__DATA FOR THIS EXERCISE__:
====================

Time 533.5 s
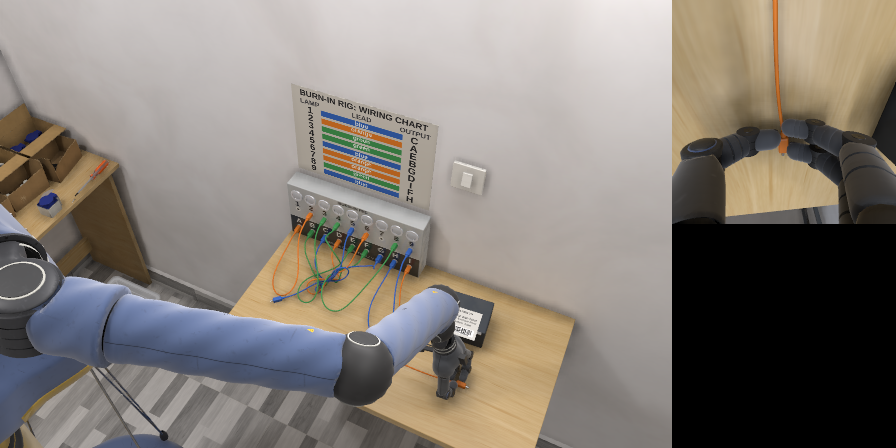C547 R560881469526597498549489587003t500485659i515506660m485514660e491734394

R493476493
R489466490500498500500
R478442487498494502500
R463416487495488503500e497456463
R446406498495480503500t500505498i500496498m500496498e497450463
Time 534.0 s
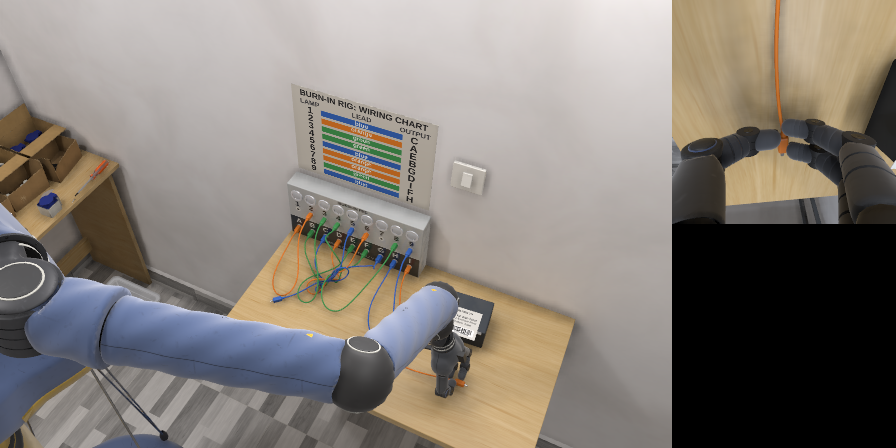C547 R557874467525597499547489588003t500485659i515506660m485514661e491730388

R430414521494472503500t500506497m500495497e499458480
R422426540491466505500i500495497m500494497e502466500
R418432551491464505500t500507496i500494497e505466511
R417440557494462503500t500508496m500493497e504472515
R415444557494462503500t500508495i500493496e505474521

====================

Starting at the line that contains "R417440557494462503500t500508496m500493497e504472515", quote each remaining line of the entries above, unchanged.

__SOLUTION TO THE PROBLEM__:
R417440557494462503500t500508496m500493497e504472515
R415444557494462503500t500508495i500493496e505474521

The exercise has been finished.